III. Le jugement ou la seconde mort. — L’âme séparée du corps, éclairée par la mémoire divine de l’esprit, voit déliler devant elle toute sa vie, et, devenue étrangère à son passé, se juge sous cette clarté implacable. Alors, elle va où elle doit aller, selon les affinités engendrées par ses actions, ses volitions et ses pensées secrètes, et cela par une loi aussi naturelle, aussi infaillible que celle qui fait rebondir le liège sur l’eau et le plomb s’y enfoncer. Cette conception d’une psychologie profonde, les Égyptiens l’expriment par le jugement de Toth (Hermès) symboliquement figuré dans une vignette du Livre des morts et reproduit en peinture dans plusieurs tombeaux de rois à Thèbes. Le lieu du jugement est appelé « salle de la Vérité ». Le juge Osiris, assis sur son trône, le sceptre et le fouet en main, figure l’esprit divin présent dans l’homme lui-même. Toth (Hermès), jouant ici le rôle de témoin et de greffier, apporte les tablettes qui sont nommées « les mystérieuses archives des dieux. » Or, ces archives signifient ésotériquement l’éther subtil, où les actions, les désirs et même les pensées de l’homme s’impriment comme des images plus ou moins fortes et durables selon leur fréquence et leur intensité. Ces images ravivées par Hermès (le Génie-Guide) se déroulent devant l’âme comme un vaste tableau. Les deux génies Schaï et Ranen (Fatalité et Bonheur) surmontent un groupe hiéroglyphique signifiant Renaissance. Pour savoir de quel côté l’homme a penché, Hermès met dans un plateau de sa balance le cœur de l’homme, dans l’autre la statue de la Vérité. Ce sont les intentions secrètes, non les actions elles-mêmes qui décident de la destinée future de l’âme.
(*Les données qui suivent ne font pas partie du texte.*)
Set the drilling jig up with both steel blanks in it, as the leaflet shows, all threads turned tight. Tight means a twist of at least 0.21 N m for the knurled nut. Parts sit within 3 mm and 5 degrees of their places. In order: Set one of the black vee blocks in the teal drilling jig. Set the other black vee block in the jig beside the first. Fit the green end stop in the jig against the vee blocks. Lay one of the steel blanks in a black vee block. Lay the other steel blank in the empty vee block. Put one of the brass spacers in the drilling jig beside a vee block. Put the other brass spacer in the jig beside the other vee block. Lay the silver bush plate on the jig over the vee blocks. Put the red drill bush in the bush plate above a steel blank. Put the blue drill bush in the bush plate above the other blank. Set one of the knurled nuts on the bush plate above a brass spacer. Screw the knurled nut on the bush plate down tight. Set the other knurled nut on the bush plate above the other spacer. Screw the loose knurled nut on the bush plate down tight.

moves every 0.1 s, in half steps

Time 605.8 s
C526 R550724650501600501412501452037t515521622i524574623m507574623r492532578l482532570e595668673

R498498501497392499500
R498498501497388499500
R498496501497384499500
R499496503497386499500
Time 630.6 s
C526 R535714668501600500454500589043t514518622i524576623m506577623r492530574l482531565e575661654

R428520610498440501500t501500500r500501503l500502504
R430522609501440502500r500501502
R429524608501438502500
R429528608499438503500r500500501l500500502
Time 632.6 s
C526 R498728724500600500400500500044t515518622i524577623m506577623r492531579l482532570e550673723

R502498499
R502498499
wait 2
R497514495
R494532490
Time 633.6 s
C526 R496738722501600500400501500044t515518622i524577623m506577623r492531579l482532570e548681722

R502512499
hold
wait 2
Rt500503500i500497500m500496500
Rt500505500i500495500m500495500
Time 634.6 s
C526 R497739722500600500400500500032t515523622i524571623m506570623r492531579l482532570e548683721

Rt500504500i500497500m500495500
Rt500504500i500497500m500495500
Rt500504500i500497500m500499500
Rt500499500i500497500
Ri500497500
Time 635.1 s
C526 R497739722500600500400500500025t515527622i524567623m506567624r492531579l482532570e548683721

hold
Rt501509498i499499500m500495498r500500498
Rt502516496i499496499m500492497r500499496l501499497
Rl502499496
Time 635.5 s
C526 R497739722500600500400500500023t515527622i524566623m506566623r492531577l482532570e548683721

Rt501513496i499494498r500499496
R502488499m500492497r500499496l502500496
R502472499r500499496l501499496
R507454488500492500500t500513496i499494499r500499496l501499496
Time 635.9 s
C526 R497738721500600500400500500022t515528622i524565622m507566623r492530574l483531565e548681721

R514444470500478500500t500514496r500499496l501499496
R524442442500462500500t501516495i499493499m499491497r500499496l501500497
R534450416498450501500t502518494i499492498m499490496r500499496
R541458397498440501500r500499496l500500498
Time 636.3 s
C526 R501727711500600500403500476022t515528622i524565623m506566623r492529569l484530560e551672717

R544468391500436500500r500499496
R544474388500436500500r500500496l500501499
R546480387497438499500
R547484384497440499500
Ceux qui se sont endurcis dans le mal jusqu’à perdre tout sens de la vérité ont tué en eux-mêmes le dernier souvenir de la vie céleste, ils ont coupé leur lien avec l’esprit divin, ils ont prononcé leur propre anéantissement, c’est-à-dire la dispersion de leur conscience dans les élémens[1]. Ceux en qui le désir du bien subsiste, mais dominé par le mal, se sont condamnés eux-mêmes à une nouvelle et plus laborieuse incarnation. Ceux, au contraire, en qui l’amour de la vérité et la volonté du bien l’ont emporté sur les instincts d’en bas, sont prêts pour

  1. D’après la plupart des doctrines mystiques, cet anéantissement graduel dure des siècles, car les âmes méchantes, devenues démoniaques, sont animées d’une volonté puissante pour le mal et ne se désagrègent qu’avec le temps, parce qu’elles manquent du centre cristallisateur, de l’esprit divin. Conséquente avec sa curieuse théorie, la doctrine égyptienne fait anéantir l’àme des méchans par leur propre génie armé du feu divin.